Substantial differences in compliance with CPAP therapy were found between the conventional and automatic CPAP groups. Even among patients who received conventional CPAP, compliance was better in our study sample (75%) than in those in other reports (46%) [24]. This might be because our patients knew that they were participating in a clinical study. The better adherence to treatment noted with automatic CPAP may improve the effectiveness of treatment for diurnal symptoms, as shown by the reappearance of neuropsychological abnormalities as soon as CPAP therapy is interrupted [28]. A similar number of patients in the three groups required the use of a humidifier to correct nasal discomfort. Therefore, we believe that the observed difference in compliance was not related to a reduction in side effects but to an improvement in comfort with automatic CPAP as a consequence of the continuous adaptation of the positive pressure throughout the night. We cannot exclude the possibility that the CPAP titration night might have influenced CPAP compliance, particularly in groups 2 and 3. Therefore, we cannot speculate what CPAP compliance would be in patients who received automatic CPAP and had no previous experience with this treatment.
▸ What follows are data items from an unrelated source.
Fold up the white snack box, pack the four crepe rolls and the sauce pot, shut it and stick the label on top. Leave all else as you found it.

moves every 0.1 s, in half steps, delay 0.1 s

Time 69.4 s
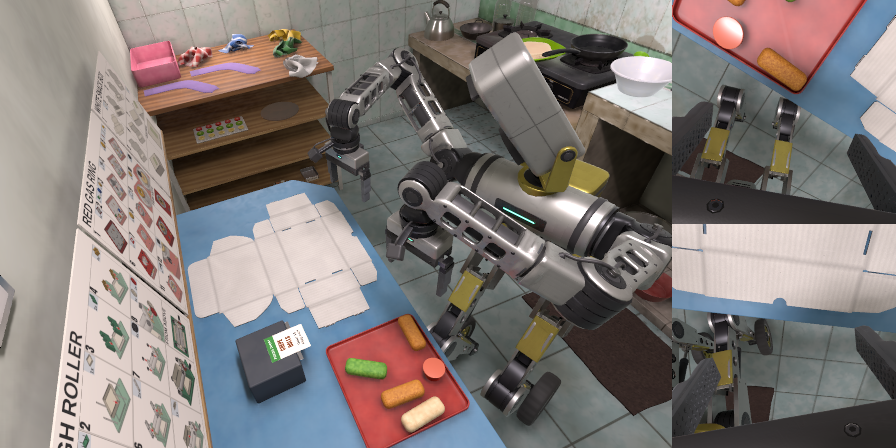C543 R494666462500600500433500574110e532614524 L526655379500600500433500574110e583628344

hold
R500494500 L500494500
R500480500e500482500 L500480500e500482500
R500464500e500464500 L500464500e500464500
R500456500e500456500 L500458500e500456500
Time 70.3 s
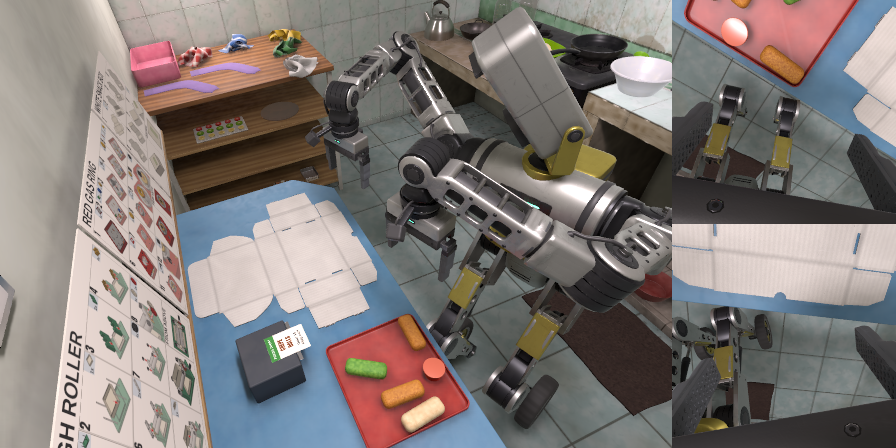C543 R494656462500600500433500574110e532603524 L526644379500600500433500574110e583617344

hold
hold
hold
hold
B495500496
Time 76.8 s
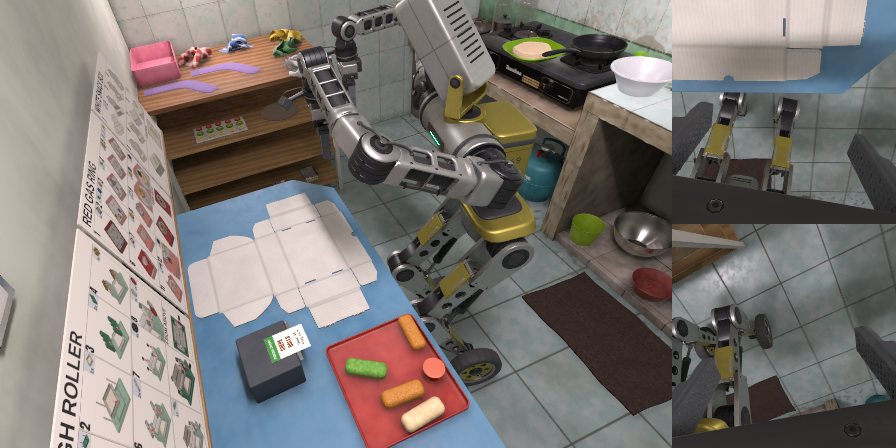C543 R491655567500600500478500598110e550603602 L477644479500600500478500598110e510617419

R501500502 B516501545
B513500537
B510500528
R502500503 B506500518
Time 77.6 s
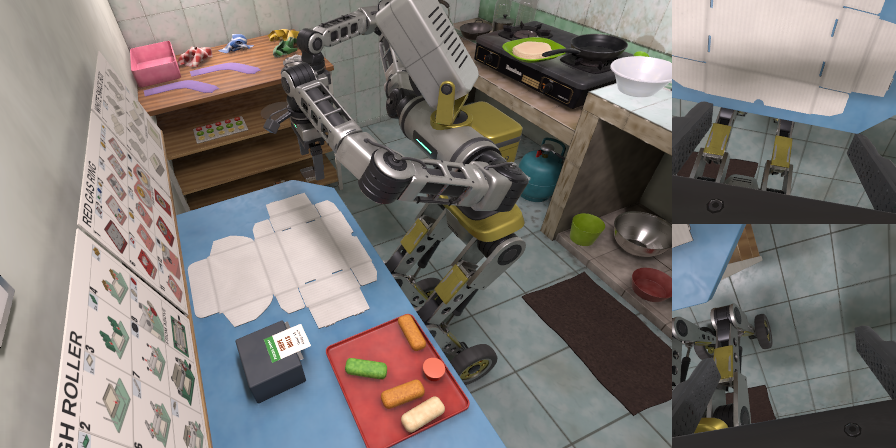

Future studies are required to determine the feasibility and the repercussions of this procedure in clinical practice.

We conclude that automatic CPAP can be used with an estimated reference pressure in patients potentially receiving an initial trial of CPAP therapy at home. The amount of CPAP time spent below the reference pressure can be used to estimate the effective pressure if treatment failure is caused by an inadequate pressure setting and, if so, to determine the correct pressure.